La lune, en effet, se dégageait lentement des gros nuages amoncelés à la cime d’une montagne et sa lueur dessinait sur les pelouses l’ombre régulière des sapins et des ifs. Le temps était lourd d’orages prochains. Un vent tiède remuait des parfums de plantes et de gazon.

Trois fois, ils suivirent l’allée extérieure, le long d’une haie et le long d’un mur. Ils ne disaient rien, et ce silence, qu’il lui était impossible de rompre, emplissait Philippe de remords. En ce moment, il éprouva de l’aversion contre cette petite fille fantasque et déraisonnable, qui suscitait entre eux ces minutes équivoques.
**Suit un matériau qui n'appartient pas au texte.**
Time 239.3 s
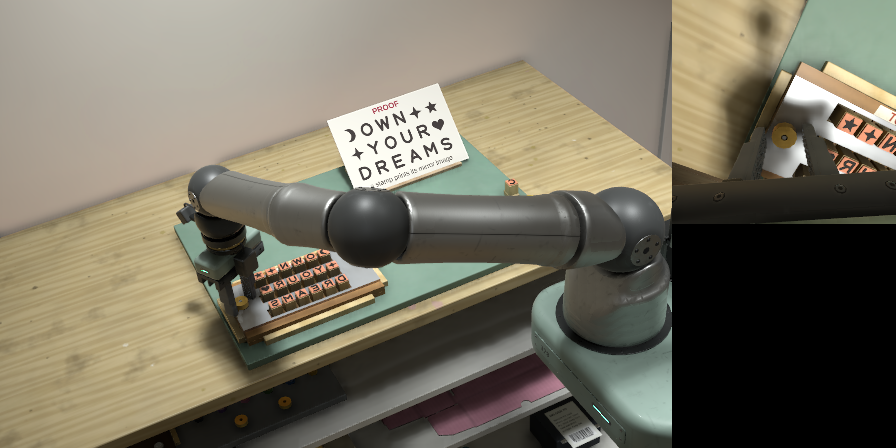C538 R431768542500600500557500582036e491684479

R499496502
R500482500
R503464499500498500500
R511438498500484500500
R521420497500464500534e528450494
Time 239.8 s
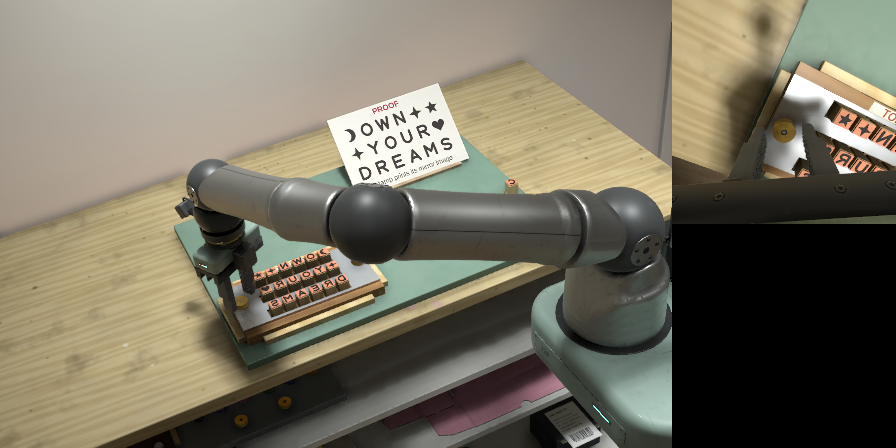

Peu habitué aux femmes, assez timide avec elles, il lui supposait des desseins mystérieux.

– Allons là, dit Suzanne, en désignant, au milieu du jardin, un groupe plus épais d’arbustes et de charmilles où l’ombre semblait s’accumuler.
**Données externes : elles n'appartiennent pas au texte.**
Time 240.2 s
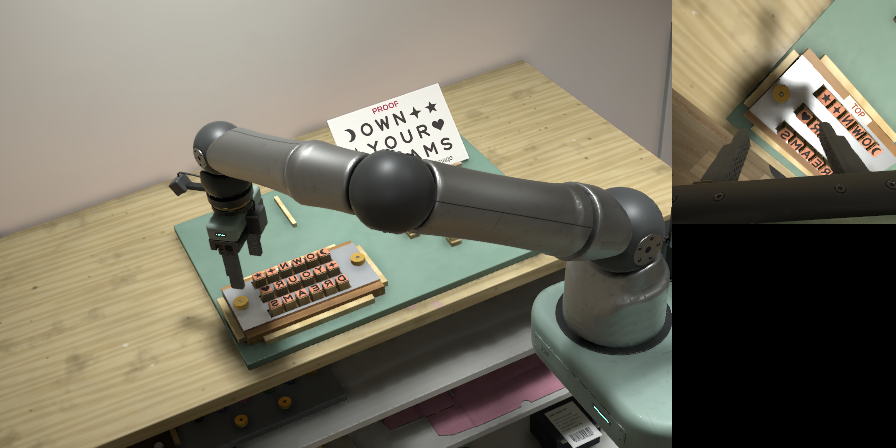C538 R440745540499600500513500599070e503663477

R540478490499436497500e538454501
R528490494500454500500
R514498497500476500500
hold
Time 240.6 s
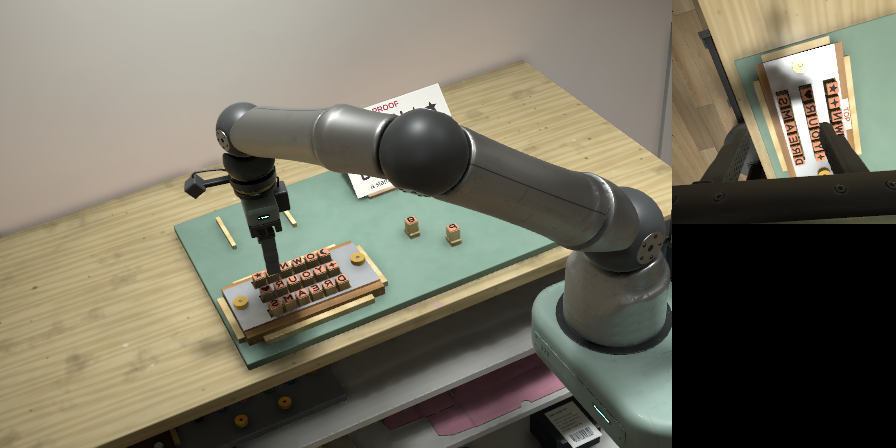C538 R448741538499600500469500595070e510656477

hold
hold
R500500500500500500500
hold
Ils s’y engagèrent par un sentier en berceau, qui les conduisit à un escalier de quelques marches. C’était un rond-point, entouré d’une balustrade de pierre, avec un petit bassin, et, en face, dans un cadre de feuillage, une statue de femme sur laquelle tremblait un rayon de lune. Une odeur un peu moisie émanait de cet endroit suranné.

– Vénus ou Minerve ? Corinne peut-être ? dit Philippe qui plaisanta pour cacher sa gêne. J’avoue qu’on ne distingue pas très bien. Est-ce un péplum ou une robe qui la revêt ? Est-ce un casque ou un turban qui la coiffe ?

– Ça dépend, dit Suzanne.

– Comment ? de quoi ?

– Oui, ça dépend de mon humeur. Elle est Minerve quand je suis sage et forte. Elle est Vénus quand je la regarde avec mon cœur amoureux. Et elle est aussi, suivant les heures, la déesse de la folie… et celle des larmes… et celle de la mort.
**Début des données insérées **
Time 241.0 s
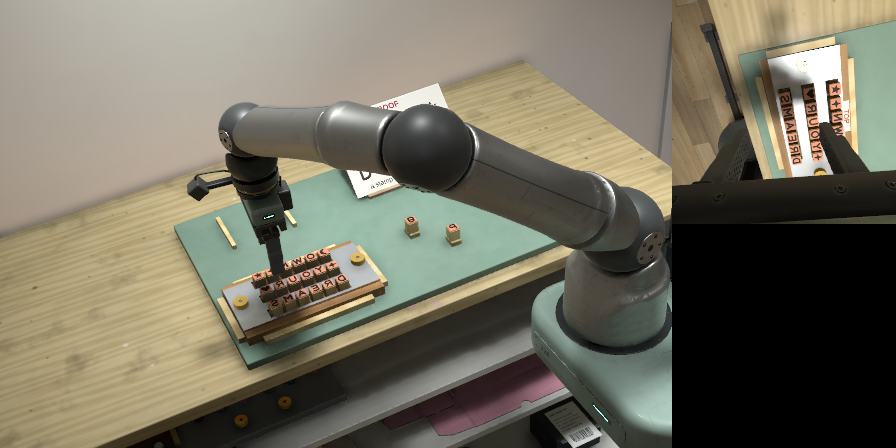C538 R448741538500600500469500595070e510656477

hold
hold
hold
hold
Elle avait un enjouement qui attrista Philippe. Il lui demanda :

– Et aujourd’hui, c’est la déesse…

– La déesse des adieux.

– Des adieux ?

– Oui, à Suzanne Jorancé, à la jeune fille qui vient ici tous les jours, depuis cinq ans, et qui ne viendra plus jamais.

Elle s’appuya contre la statue.

– Ma bonne déesse, en avons-nous fait des rêves toutes les deux ! Nous attendions ensemble. Qui ? L’Oiseau Bleu… le Prince Charmant. Un jour le prince devait arriver à cheval, sauter d’un bond le mur du jardin, et m’emporter en travers de sa selle. Un soir, il devait se glisser sous les arbres et monter les marches à genoux en sanglotant. Et tous mes serments à la bonne déesse ! Imaginez-vous, Philippe, que je lui avais promis de n’amener jamais aucun homme en sa présence, à moins que je n’aime cet homme. Et j’ai tenu ma promesse. Vous êtes le premier, Philippe.

Il rougit dans l’ombre, et elle continuait d’une voix dont la gaîté sonnait faux :

– Si vous saviez comme c’est bête une jeune fille qui fait des rêves et des serments ! Tenez, je lui avais même promis que cet homme et moi nous échangerions notre premier baiser devant elle. Est-ce assez idiot ! Pauvre déesse, elle ne le verra pas, le baiser d’amour, car, enfin, je ne suppose pas que vous vouliez m’embrasser ?

– Suzanne !

– N’est-ce pas ? Il n’y a aucune raison, et tout cela est absurde. Vous avouerez aussi que cette bonne déesse n’a pas le sens commun, et qu’elle mérite une punition.

D’un geste elle poussa la statue qui tomba sur le sol et se brisa en deux morceaux.

– Que faites-vous ? s’écria-t-il.

– Laissez-moi… Laissez-moi… proféra Suzanne d’un ton méchant.

On eût dit que son acte avait déchaîné en elle une colère longtemps contenue et des instincts mauvais dont elle n’était plus maîtresse.